[W]e’ve lost something. To be honest, we had it taken from us, historically. When the altars were stripped in Britain, that was top-down. The English Reformation was not a move of the common people. It came top-down; it was taken away. And what you see after that, in the whole—and continuing in the whole Anglophone world, what you see is an awareness at some level of what’s been lost; that we’ve been reduced to language, that some element of the noetic side, of the spiritual, has been stripped away, and it comes out in all these weird ways. You have somebody like Sir Isaac Newton getting obsessed with alchemy and finding bizarre symbolism and structures in the book of Revelation.
You have weird folk remedies and cures and what are essentially remnants of paganism and superstition cropping up in Puritan communities in the US who fled to have their totally pure English Calvinist religion, have all of these things going on, and relatively accepted, because they’re just part of life. We are aware, even when we want to deny it, no matter how fiercely we want to deny it; we’re aware that the spiritual is there. We experience it all the time. So it’s going to come out in those unhealthy ways if we don’t come up with a healthy approach.
So Fr. Andrew just talked about the idea that these things have spiritual resonance, all the things we do in our life; I’m going to come at it from the other angle. We tend to try to pursue the spiritual as spiritual; that’s what Sir Isaac Newton’s alchemy is. We want visions, we want experiences, we go out and, because we’ve still got this bifurcation, we realize, “I have all this… I’m a materialist. I have this mindset. I need to get this spiritual back,” and so we start pursuing purely spiritual experience in this sort of purely spiritual way. And there are folks out there who just bounce around from mysticism to mysticism and from meditative practice to meditative practice, trying to chase after that experience. But since the reality is that the spiritual underlies the material, the only way to get to the spiritual is through the material. These always go together.
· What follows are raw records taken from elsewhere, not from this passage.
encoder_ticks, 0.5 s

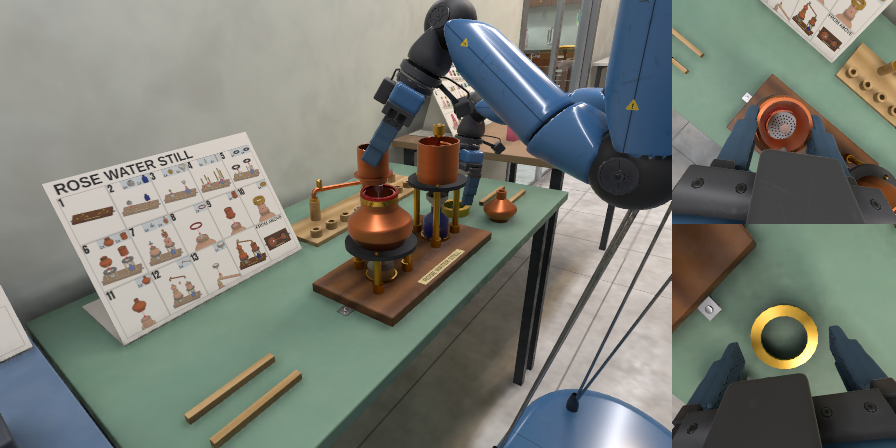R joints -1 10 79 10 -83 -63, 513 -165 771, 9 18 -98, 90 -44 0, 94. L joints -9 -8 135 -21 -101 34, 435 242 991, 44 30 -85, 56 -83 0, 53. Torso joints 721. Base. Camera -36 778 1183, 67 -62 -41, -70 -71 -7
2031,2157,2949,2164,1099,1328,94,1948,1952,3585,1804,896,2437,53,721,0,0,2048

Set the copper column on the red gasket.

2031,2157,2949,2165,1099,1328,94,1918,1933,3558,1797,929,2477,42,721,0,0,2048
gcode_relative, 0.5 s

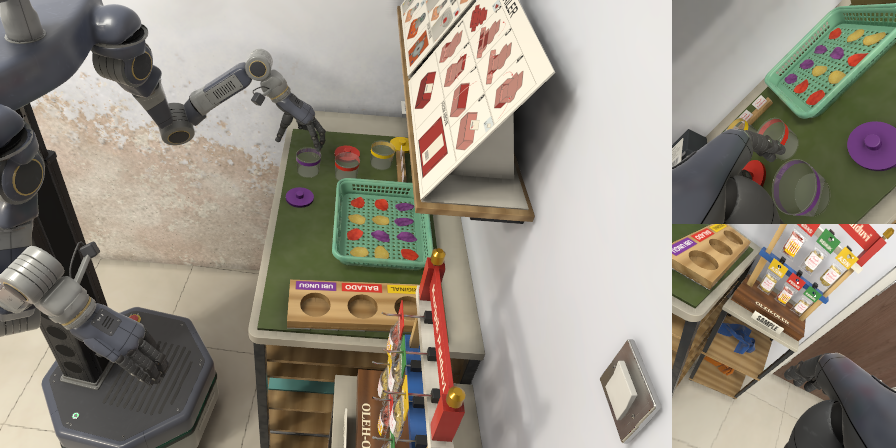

This is why St. Paul says, “I can have all visions, I can speak in the tongues of men and angels, I can have all gifts and prophesy. I can do all these things, and if I don’t have love, I’m nothing; I’m worthless. I’m garbage; it’s pointless.” Love is the way we approach these things. So if you want to get the spiritual back in your life, and you want to really get it, the real thing, not the counterfeit—you want to get the real deal—then the next time you see—and you won’t have to wait long—the next time you see someone who needs someone to smile at them, smile at them. The next time you see someone who needs someone to talk to them, or, more importantly, listen to them, listen to them. The next time you see someone who needs help, help them. And you’ll be amazed at how, as you start doing those things, the spiritual starts to come alive for you. You start to understand the world more.
You’re not going to go and find the spiritual on its own and add it to the material you already have, but through love you’re going to draw close to God, and your nous will begin to be cleansed. You’ll get your mind right, and you’ll start to see what it is that’s been going on around you this whole time, and you’ll start to understand. And that’s also why St. Paul tells us in Hebrews that faith, which should be translated “faithfulness,” is the substance of things hoped for. When we’re faithful, all of a sudden all of those hopes and dreams, all of these things that we’re just sort of believing by faith or intuition, suddenly have substance, suddenly become real to us.
So that’s my closing thought. There’s a very practical way to try to get back to where ancient people were, and it’s not through estotericism or even mysticism; it’s through loving your neighbor, in very real and very practical ways that every single one of us can start doing right now if we really want to.